Biraz ileride yer alacağınız projelerden konuşalım mı?

Şu an birkaç küçük proje üzerinde çalışıyoruz. Biri İstanbul’da küçük bir müze projesi. Ama ismini ve detaylarını söylemek istemiyorum henüz çok erken. Heyecan verici çünkü çağdaş Türkiye’ye uygun bir müze nasıl olur bunu araştırıyorum, bunun kodlarını çözmeye çalışıyorum.

Londra’da bir ev gibi küçük projeler var. Tabi Haydar Aliyev gibi 100.000 m2 lik bir projeden sonra bir maraton gibi bu projeler devam ediyor. Disney Concert Hall’un içerisinde bir set projesi var. Endüstri ürünleri tasarımı ile uğraşmayı da seviyorum, hem onun geri dönüşü de daha kısa. Bu beni heyecanlandırıyor.

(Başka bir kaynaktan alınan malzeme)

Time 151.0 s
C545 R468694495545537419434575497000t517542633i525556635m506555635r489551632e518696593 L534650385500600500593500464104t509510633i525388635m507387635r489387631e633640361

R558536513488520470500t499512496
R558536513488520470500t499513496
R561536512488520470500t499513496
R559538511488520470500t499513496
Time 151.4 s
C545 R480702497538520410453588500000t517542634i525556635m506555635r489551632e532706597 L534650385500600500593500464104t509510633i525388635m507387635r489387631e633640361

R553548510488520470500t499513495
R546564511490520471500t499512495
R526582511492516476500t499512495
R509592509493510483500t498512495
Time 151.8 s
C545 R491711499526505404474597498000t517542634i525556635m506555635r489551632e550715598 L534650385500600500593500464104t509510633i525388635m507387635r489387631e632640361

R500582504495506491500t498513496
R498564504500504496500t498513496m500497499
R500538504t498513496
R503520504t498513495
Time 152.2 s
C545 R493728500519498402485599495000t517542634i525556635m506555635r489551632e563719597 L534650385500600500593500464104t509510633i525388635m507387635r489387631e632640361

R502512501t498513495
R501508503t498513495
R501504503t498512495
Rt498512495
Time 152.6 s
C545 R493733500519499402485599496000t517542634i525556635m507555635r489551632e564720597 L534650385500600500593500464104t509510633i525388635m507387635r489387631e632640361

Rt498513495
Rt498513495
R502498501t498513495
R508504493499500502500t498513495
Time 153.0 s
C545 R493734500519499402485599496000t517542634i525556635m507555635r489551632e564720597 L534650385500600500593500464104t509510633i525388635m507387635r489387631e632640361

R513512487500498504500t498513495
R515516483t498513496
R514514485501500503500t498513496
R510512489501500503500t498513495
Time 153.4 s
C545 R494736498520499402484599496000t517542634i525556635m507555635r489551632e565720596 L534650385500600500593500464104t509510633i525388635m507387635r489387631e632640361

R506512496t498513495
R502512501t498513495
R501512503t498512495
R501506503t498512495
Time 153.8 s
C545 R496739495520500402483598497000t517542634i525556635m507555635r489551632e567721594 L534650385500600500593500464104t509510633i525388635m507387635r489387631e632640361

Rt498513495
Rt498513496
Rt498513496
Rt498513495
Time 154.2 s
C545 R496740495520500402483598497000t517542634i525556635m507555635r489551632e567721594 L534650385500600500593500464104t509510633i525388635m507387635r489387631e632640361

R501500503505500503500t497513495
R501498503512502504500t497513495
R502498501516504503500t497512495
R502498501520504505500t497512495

Mimarlıktan çok farklı bir süreç. Yani mimarlıkta üretim süreci, trendler, moda gibi çok hızlı değişmiyor. İstikrarlı olman lazım. İyiyi de kötüyü de absorb etmen gerek. Beklemen gerekli sabırlı olman lazım. İlk başladığımda çok sabırsızdım ama sonra olgunlaştım ve bunun benim için uygun olduğunu anladım. Ama hala küçük ölçekli tasarımlar da hoşuma gidiyor.